Much amused, the Caliph asked the old woman her name.
“Dalila.”
“Dalila the Wily?” said the Caliph, and he gave the order that her husband’s salary be given to her every month.
 
; And it was said that when the Caliph was on his own with Jaafar, he said to his Vizier, “Dalila the Wily may have lied, tricked and stolen, but I am greatly impressed by her courage, intelligence and wit.”
And then he laughed and laughed, especially when he recalled how Dalila had managed to trick none other than the wife of Emir Shar al-Tariq and the Wali’s wife.
The Demon’s Wife
o everybody’s surprise the Caliph now stood and addressed the room.
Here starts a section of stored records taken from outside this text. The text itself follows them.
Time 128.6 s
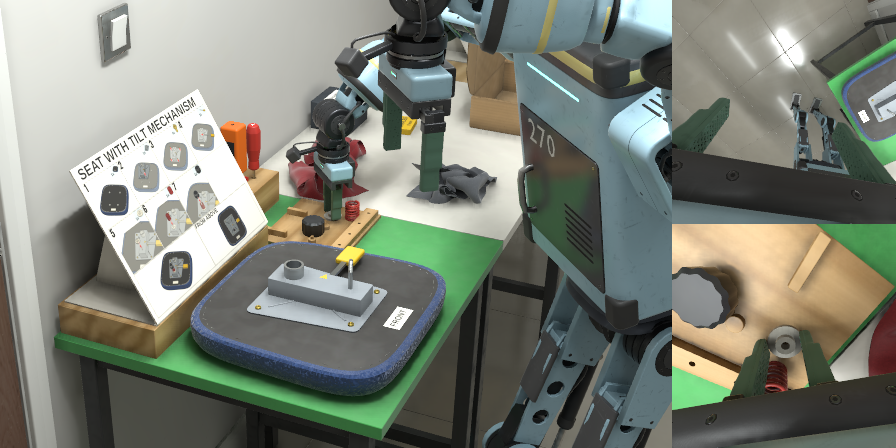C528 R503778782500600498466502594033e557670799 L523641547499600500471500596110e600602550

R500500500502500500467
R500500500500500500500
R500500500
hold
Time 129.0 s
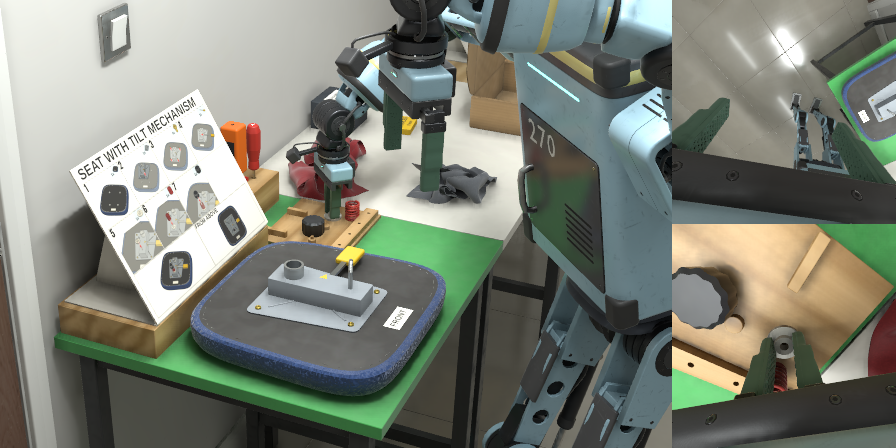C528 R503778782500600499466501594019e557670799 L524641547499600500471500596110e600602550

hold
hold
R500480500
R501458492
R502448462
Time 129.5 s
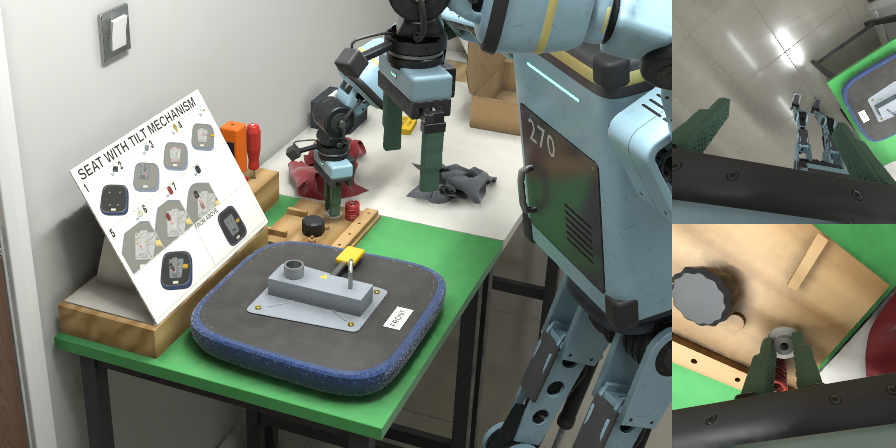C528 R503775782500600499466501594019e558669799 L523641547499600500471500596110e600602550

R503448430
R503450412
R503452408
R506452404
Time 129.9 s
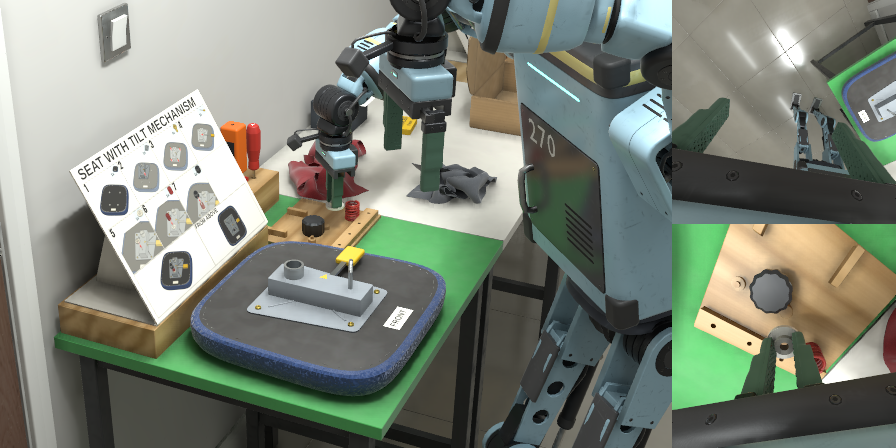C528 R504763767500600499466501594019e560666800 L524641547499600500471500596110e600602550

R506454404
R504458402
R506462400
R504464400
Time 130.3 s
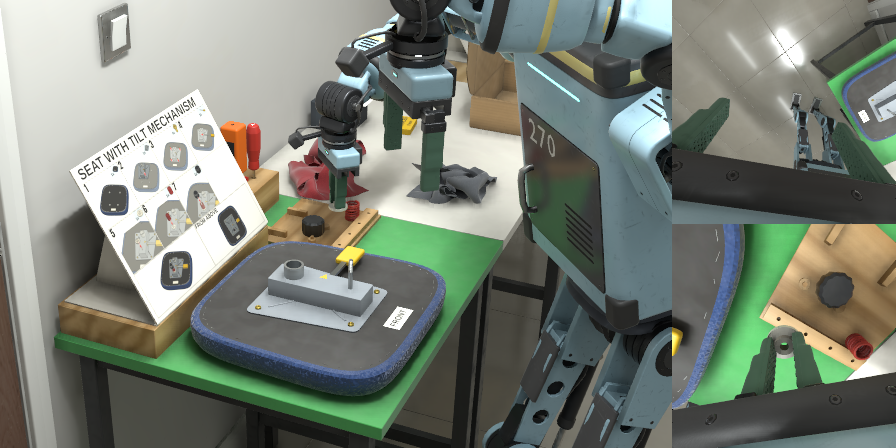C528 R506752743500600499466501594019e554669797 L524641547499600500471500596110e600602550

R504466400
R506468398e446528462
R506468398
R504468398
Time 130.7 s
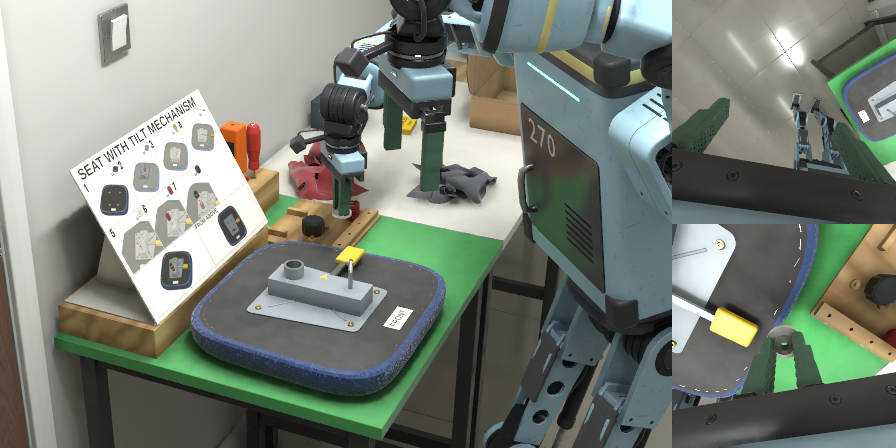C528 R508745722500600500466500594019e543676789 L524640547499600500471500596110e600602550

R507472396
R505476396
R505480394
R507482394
Your Caliph has a story to tell you, about the wiles of women. As you know, King Shahrayar witnessed to his horror his Queen taking part in an orgy with her slaves. His mortification was complete as he watched one of the slaves fall on her as she parted her thighs, and making love to her while calling her a slut.
He fled his kingdom with his brother King Shahzaman, and roamed the world together for the love of God, having each sworn a vow that they would not return until they had found someone whose misfortune was even greater than their own.
They journeyed day and night, in disguise, through barren wilderness and green lands, sleeping on grief, waking up in sorrow, enduring their pain. Only when they reached the sea and a green meadow did they come to a halt. The expanse of water gave them an even greater feeling of loneliness. They sat together, talking over what had befallen them, when they heard a great cry coming from the sea, which made the waves tremble. The water parted as a black pillar emerged, spiralling taller and taller until it touched the clouds high above.
The two Kings hurried to an oasis, trembling with fear. They came to a tall tree with thick foliage, climbed it and hid in its branches. As the black pillar approached, they saw that it was a demon carrying a box on his head, made out of glass. The demon stopped beneath their tree. He put the glass box on the ground, took out a key, unlocked it and helped out a woman with a beautiful, curving figure and a face like a full moon. The demon laid her out beneath the tree, saying, “Let me sleep on your thigh, beautiful bride of mine.” He rested his head on her thigh, stretched his legs until they reached the sea, and soon fell into a deep sleep, snoring so loudly that the noise drowned out every other sound. The beautiful woman tried in vain to cover her ears, but as the snoring continued, she looked up to heaven and saw the two Kings hidden above her. She lifted the demon’s head off her lap, carefully resting it on her shawl. Then she tiptoed away and gestured to them to come down.